Copies the given object, and (if it is a group) all objects below it in the hierarchy. The destination need not be in the same file.

source (Group, Dataset, Datatype or str)
Source object or path.
dest (Group or str)
Destination. Must be either Group or path. If a Group object, it may be in a different file.
name (None or str)
If the destination is a Group object, you can override the name for the newly created member. Otherwise a new name will be chosen using basename(source.name).
visit(func) → None or return value from func

Only available with HDF5 1.8

Recursively iterate a callable over objects in this group.

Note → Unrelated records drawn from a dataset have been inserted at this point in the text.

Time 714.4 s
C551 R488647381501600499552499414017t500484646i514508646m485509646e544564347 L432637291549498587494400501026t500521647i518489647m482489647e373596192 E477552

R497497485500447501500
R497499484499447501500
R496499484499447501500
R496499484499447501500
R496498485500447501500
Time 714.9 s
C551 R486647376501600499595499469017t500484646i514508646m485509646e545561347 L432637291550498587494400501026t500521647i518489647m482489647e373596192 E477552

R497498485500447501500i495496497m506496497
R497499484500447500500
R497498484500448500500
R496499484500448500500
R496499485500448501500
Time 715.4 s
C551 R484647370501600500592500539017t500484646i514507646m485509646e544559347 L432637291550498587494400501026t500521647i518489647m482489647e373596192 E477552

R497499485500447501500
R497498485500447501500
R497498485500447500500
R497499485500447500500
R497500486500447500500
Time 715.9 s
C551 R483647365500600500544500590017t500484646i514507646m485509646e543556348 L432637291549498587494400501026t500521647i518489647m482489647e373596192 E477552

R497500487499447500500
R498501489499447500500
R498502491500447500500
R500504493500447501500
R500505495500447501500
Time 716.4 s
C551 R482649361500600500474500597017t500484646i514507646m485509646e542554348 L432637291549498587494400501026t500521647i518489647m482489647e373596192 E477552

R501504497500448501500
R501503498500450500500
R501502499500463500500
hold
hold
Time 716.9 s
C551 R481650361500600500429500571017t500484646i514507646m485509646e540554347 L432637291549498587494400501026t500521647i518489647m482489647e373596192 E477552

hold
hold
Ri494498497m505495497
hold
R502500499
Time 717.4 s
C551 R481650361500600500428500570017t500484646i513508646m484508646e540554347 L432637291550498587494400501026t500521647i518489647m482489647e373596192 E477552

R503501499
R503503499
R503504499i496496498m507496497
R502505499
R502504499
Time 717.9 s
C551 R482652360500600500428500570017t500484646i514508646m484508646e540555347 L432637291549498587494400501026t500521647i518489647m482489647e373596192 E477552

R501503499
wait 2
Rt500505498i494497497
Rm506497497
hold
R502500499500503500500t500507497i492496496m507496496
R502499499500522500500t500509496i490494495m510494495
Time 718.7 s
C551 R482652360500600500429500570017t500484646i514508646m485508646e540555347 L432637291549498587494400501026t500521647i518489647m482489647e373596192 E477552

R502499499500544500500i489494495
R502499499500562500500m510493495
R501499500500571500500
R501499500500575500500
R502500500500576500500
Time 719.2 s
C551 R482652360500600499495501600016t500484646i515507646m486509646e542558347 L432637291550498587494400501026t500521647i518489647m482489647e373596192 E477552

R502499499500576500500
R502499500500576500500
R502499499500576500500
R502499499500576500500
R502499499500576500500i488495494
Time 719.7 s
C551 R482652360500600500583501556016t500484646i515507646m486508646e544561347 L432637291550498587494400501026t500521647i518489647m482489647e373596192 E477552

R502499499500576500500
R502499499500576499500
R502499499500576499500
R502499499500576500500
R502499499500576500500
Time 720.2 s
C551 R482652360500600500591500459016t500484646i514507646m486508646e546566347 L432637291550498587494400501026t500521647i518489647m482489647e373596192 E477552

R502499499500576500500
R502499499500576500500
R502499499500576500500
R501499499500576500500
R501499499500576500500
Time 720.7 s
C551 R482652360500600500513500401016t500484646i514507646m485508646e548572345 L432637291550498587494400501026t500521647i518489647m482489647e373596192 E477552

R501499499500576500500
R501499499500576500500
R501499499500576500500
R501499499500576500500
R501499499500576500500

You supply a callable (function, method or callable object); it will be called exactly once for each link in this group and every group below it. Your callable must conform to the signature:

func(<member name>) -> <None or return value>

Returning None continues iteration, returning anything else stops and immediately returns that value from the visit method. No particular order of iteration within groups is guranteed.

Example:

>>> # List the entire contents of the file
>>> f = File("foo.hdf5")
>>> list_of_names = []
>>> f.visit(list_of_names.append)
visititems(func) → None or return value from func

Only available with HDF5 1.8

Recursively visit names and objects in this group and subgroups.

You supply a callable (function, method or callable object); it will be called exactly once for each link in this group and every group below it. Your callable must conform to the signature:

func(<member name>, <object>) -> <None or return value>

Returning None continues iteration, returning anything else stops and immediately returns that value from the visit method. No particular order of iteration within groups is guranteed.

Example:

# Get a list of all datasets in the file
>>> mylist = []
>>> def func(name, obj):
...     if isinstance(obj, Dataset):
...         mylist.append(name)
...
>>> f = File('foo.hdf5')
>>> f.visititems(func)
__len__()
Number of group members
__iter__()
Yields the names of group members
__contains__(name)
See if the given name is in this group.
keys()
Get a list of member names
iterkeys()
Get an iterator over member names. Equivalent to iter(group).
values()
Get a list with all objects in this group.
itervalues()
Get an iterator over objects in this group
items()
Get an list of (name, object) pairs for the members of this group.
iteritems()
Get an iterator over (name, object) pairs for the members of this group.
get(name, default)
Retrieve the member, or default if it doesn't exist.